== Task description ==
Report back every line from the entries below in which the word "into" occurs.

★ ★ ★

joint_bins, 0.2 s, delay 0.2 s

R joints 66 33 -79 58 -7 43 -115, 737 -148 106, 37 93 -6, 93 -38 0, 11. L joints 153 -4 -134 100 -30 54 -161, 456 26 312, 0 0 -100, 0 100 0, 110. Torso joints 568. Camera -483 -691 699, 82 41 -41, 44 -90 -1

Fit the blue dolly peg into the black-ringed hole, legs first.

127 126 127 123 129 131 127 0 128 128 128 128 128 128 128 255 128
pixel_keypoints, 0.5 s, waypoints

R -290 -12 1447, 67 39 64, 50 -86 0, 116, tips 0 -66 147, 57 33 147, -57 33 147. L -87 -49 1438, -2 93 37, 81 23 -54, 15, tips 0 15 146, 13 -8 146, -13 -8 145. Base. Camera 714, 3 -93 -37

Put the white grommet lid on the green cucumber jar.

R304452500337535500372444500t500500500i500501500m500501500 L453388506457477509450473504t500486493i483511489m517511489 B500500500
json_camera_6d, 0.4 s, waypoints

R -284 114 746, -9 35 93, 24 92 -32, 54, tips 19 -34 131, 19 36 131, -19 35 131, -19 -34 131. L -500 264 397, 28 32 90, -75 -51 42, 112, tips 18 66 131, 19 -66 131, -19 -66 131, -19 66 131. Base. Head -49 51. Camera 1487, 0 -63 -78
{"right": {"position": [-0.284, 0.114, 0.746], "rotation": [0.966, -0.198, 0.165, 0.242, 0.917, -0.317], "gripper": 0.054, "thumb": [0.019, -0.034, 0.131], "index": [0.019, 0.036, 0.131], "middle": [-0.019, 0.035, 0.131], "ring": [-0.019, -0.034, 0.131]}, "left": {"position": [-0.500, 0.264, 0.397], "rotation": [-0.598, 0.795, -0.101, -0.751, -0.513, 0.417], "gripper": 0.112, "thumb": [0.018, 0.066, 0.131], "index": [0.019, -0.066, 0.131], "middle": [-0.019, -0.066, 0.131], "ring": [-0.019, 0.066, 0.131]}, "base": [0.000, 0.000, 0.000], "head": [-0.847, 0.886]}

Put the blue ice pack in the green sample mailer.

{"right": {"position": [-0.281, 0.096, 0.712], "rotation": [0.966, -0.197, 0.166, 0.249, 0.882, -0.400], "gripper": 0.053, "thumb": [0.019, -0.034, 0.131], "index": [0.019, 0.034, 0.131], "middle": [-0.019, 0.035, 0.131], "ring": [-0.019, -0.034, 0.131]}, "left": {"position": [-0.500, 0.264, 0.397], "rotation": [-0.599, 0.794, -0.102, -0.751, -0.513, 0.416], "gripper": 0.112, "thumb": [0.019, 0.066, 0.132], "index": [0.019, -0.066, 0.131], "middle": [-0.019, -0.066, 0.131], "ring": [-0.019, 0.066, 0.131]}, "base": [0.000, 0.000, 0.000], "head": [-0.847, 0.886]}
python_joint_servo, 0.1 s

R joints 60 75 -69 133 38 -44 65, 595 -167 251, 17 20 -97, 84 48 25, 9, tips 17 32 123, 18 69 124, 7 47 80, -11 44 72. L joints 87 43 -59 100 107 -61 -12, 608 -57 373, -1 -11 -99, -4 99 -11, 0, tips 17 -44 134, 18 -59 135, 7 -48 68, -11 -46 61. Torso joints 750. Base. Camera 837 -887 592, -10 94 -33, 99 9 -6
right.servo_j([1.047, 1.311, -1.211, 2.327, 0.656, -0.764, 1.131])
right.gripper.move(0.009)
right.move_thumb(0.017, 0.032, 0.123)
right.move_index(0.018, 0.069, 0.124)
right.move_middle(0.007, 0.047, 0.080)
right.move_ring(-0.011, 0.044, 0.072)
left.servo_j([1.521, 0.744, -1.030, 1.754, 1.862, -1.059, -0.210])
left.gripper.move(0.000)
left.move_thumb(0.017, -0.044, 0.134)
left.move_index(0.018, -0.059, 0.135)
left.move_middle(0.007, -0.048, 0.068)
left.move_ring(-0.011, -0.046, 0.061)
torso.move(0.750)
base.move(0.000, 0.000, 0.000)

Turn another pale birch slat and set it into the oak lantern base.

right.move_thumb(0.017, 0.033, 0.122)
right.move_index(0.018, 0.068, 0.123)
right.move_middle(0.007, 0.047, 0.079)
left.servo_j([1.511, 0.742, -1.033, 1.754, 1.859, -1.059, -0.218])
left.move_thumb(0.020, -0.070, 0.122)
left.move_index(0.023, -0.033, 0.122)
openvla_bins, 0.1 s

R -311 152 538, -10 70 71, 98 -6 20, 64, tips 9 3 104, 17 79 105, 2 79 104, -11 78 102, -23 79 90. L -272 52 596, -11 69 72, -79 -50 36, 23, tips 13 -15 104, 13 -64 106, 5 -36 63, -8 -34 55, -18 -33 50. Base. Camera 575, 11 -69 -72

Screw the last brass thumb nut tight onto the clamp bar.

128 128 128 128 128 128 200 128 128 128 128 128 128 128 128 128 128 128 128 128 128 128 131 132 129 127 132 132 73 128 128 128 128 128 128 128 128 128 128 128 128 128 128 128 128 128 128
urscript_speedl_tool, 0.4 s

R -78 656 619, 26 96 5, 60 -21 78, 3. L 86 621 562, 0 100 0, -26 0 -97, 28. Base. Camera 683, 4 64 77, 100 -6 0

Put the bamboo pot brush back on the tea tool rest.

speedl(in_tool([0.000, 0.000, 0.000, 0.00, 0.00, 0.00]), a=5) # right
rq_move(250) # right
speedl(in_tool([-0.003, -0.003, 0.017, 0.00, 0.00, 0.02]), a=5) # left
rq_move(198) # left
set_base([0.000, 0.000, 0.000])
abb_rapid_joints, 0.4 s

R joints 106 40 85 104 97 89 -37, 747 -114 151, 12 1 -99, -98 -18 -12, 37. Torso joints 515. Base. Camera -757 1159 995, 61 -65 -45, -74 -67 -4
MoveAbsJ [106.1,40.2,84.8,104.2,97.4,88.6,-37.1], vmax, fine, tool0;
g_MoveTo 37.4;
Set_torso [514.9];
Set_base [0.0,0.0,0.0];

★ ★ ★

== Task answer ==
Fit the blue dolly peg into the black-ringed hole, legs first.
Turn another pale birch slat and set it into the oak lantern base.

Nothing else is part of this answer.